HARKER HEIGHTS — Just one week after the Killeen Independent School District Board of Trustees voted to ask taxpayers for $426 million in school construction and renovations in a May 5 bond issue, nearly 20 district officials gathered Tuesday night in the Harker Heights High School auditorium for the first of five bond voter education meetings.
However, no residents showed up, and the meeting was canceled.
District officials were ready to discuss details of the most expensive bond issue in district history. The meeting would have discussed how the bond works and is financed, along with other background information about district operations.
About a half-hour after the planned start time on a rainy Tuesday evening before an empty auditorium, Superintendent John Craft called off the meeting.
“I would say it’s surprising. I anticipated some community engagement,” Craft said. “At the same time, I do think we worked really hard to get the message out and we’ve worked hard to educate the community to what is entailed. We will continue to host the meetings both at our campuses as well as throughout the community.”
A second meeting is scheduled for 6 p.m. today at Killeen High School.
The bond issue to appear on the May 5 ballot is split into two propositions. Proposition A, worth $235 million, would make schools more ADA compliant, building one high school and one elementary school. The district would also be able to finish adding vestibules and intercoms for security at schools.

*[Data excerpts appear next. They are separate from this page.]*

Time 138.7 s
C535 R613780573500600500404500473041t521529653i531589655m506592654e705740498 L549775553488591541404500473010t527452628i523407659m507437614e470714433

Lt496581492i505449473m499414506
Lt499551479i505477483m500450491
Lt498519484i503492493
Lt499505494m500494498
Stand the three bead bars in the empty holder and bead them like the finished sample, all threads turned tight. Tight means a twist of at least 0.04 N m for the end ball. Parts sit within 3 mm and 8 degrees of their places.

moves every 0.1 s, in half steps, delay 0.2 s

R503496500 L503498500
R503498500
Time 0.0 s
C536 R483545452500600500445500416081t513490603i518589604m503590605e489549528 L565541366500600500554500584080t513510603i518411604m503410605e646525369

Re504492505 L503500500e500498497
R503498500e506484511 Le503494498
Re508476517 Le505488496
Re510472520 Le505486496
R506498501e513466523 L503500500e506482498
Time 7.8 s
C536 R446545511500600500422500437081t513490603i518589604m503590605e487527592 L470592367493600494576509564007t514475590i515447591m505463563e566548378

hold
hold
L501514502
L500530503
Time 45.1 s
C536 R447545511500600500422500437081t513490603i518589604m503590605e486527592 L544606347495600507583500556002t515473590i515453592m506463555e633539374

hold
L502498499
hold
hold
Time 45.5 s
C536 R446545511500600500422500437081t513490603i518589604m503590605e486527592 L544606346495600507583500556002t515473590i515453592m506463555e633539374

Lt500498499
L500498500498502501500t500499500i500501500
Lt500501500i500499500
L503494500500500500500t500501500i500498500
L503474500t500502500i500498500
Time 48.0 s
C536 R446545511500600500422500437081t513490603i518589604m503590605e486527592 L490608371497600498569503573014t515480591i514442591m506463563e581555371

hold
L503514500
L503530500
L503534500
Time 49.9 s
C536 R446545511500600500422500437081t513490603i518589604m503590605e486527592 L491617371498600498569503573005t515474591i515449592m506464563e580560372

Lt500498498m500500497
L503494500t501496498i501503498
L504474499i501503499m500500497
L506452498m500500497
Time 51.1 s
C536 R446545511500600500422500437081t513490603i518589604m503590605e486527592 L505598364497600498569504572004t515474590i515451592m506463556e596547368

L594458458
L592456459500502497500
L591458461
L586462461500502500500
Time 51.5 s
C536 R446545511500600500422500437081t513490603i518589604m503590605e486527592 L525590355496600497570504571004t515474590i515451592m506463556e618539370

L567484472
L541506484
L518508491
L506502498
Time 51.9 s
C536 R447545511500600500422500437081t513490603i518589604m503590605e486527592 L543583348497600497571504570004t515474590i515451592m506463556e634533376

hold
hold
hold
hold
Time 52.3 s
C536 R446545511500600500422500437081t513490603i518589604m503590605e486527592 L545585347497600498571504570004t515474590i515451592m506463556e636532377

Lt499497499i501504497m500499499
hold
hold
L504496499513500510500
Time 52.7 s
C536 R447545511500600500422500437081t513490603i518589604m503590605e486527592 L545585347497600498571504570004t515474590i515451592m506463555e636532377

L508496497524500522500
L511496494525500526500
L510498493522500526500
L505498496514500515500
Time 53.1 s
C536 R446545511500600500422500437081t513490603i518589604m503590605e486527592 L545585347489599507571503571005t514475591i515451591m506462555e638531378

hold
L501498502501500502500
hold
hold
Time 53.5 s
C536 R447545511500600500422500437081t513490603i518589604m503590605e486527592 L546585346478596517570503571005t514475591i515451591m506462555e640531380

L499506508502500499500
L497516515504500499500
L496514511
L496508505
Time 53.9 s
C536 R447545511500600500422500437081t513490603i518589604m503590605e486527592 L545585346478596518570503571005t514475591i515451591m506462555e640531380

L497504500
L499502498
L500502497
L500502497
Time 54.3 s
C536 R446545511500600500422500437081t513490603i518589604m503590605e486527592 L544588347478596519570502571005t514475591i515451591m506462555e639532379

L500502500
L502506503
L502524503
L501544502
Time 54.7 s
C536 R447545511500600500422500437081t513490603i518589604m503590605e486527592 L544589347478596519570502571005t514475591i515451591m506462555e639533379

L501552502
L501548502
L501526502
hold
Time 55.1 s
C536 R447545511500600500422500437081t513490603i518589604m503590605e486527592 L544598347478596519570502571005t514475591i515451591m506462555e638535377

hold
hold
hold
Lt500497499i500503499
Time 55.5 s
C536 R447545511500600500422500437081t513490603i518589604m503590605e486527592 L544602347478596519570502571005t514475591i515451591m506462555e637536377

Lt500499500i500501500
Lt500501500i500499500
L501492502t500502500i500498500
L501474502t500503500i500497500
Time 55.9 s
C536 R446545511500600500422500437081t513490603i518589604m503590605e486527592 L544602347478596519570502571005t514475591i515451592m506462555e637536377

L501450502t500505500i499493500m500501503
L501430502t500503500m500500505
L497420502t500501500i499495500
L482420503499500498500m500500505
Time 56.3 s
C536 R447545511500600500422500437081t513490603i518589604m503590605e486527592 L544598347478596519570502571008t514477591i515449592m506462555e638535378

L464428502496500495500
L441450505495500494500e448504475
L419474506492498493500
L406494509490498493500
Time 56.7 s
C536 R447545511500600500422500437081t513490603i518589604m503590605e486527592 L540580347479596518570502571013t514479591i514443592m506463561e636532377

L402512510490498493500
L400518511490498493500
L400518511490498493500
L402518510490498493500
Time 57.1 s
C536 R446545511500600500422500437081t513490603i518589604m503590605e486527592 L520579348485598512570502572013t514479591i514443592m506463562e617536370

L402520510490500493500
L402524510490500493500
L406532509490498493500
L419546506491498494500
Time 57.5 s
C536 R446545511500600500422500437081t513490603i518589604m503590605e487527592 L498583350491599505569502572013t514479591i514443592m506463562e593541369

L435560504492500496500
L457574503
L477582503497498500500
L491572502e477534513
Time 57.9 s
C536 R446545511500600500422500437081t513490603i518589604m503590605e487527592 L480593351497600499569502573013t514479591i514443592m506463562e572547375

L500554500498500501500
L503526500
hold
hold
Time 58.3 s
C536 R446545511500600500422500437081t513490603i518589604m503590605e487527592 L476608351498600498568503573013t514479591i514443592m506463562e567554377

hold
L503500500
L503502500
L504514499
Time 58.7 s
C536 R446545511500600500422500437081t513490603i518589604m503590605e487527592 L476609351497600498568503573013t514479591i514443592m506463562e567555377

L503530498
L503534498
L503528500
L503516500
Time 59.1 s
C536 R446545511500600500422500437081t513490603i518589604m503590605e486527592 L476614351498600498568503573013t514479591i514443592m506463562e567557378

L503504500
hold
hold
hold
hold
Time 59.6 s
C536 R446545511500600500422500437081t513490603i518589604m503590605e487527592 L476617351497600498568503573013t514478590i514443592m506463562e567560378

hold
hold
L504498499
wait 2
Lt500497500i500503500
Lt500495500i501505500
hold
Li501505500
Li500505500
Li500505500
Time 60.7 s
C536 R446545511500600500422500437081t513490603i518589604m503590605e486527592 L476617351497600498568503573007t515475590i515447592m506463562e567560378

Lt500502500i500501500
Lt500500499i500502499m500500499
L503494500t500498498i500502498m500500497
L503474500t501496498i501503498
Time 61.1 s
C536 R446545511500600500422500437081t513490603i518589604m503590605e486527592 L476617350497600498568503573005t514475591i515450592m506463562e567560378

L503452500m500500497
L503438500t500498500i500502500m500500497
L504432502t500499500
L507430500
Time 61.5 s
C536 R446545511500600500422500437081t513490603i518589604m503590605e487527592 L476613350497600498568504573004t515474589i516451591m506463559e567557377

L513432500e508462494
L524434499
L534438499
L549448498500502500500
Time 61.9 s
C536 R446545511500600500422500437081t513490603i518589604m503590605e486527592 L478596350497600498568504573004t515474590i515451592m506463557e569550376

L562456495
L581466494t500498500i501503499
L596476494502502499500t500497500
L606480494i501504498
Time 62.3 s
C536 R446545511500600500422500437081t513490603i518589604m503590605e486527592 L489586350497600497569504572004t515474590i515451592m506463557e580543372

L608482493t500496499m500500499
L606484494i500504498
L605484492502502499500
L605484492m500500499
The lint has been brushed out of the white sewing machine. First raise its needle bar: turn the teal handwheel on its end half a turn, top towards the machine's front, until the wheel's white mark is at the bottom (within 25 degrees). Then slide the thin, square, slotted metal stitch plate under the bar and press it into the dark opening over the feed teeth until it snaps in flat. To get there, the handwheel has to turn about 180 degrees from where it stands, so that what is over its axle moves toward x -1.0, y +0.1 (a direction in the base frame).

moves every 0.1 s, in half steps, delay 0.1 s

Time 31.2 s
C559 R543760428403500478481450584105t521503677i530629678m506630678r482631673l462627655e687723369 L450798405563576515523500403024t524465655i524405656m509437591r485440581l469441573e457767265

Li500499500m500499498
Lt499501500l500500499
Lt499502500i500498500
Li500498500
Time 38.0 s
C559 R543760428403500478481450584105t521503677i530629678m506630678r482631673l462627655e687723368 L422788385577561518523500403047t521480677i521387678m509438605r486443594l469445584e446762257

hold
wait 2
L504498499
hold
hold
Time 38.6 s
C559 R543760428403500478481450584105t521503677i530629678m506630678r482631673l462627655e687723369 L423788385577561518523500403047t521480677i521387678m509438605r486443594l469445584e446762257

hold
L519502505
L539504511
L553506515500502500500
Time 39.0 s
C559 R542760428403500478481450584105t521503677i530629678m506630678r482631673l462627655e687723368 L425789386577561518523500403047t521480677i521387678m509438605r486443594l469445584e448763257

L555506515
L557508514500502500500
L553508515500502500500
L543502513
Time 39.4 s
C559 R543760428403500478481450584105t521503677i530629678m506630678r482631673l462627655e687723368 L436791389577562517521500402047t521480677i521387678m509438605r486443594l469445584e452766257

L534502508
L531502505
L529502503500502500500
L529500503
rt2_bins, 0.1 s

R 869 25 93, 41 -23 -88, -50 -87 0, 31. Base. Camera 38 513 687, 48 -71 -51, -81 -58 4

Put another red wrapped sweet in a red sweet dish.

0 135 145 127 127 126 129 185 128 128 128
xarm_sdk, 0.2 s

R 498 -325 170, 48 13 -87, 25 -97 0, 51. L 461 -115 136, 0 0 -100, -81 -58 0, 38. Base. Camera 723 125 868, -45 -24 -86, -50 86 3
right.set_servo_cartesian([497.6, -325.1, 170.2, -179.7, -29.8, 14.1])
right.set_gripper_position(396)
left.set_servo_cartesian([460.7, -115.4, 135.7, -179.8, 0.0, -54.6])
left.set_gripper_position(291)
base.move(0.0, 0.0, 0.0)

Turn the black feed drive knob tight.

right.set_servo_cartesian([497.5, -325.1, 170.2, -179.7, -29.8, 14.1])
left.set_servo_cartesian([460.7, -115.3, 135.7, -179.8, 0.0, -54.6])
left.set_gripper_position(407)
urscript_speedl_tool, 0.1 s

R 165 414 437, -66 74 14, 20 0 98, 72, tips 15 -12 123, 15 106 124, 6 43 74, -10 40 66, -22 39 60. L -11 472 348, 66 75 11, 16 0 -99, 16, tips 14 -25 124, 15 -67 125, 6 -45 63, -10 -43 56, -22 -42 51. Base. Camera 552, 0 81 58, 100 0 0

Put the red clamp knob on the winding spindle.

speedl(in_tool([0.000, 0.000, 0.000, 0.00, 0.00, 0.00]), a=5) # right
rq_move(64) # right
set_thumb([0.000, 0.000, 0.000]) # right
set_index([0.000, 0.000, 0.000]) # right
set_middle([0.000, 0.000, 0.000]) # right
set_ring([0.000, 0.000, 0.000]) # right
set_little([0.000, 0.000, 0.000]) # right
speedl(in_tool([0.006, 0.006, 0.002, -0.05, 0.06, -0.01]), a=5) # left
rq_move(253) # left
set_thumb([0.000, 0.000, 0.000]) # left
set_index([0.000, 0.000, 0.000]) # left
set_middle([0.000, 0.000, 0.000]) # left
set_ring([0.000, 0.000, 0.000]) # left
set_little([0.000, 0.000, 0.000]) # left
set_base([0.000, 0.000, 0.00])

Proposition B, worth $191 million, would pay for consolidation of some schools and renovations to Killeen High Schools.
Craft said he hasn’t seen much opposition to the bond issue at this point. Moreover, chief communication officer Terry Abbott cited “a landslide” of support for the ballot items from a previous phone survey in November, which anticipated the bond passing by a 19-point margin, he said.
An optional faculty meeting was held prior to the scheduled bond voter education meeting. Craft said a “good turnout” came to that meeting, and that no employees were paid overtime or compensated in any fashion for attending either meeting.
Abbott said future meetings will develop according to how the general public responds to them. Abbott also encouraged citizens to submit questions at www.killeenisdbond.org.
The locations of the meetings were spread throughout the district geographically, according to Abbott, and were chosen to be representative of the projects to take place if the bond issues pass.
“As we go, if we get a series of questions on a certain topic, (KISD) will add to the presentation,” he said. “The whole idea is to listen what the public has to say, answer questions and be responsive. At every meeting, people will be allowed to ask questions.”
As district officials chatted among empty seats in the HHHS auditorium Tuesday, Craft shut off his PowerPoint presentation and waved for everybody to go home.
“I want to remain cautiously optimistic,” Craft said. “Obviously, it’s early, but at the same time, we’re going to continue to work hard to ensure the appropriate information is provided to our community, and that any questions the community has our answered.”
Two more meetings will occur this week. Meeting No. 2 will be 6 p.m. today in the Killeen High School auditorium on North 38th Street.
Meeting No. 3 will be 6 p.m. Thursday in the lecture hall at the Career Center on Stagecoach Road.
The fourth meeting will be 6 p.m. March 8 in the cafeteria at Nolan Middle School on East Jasper Drive.
Meeting No. 5 will be held 4:30 p.m. April 5 at Central Texas College on West Central Texas Expressway.
The last meeting will be held 6 p.m. April 9 in the cafeteria at Skipcha Elementary on Prospector Trail in Harker Heights.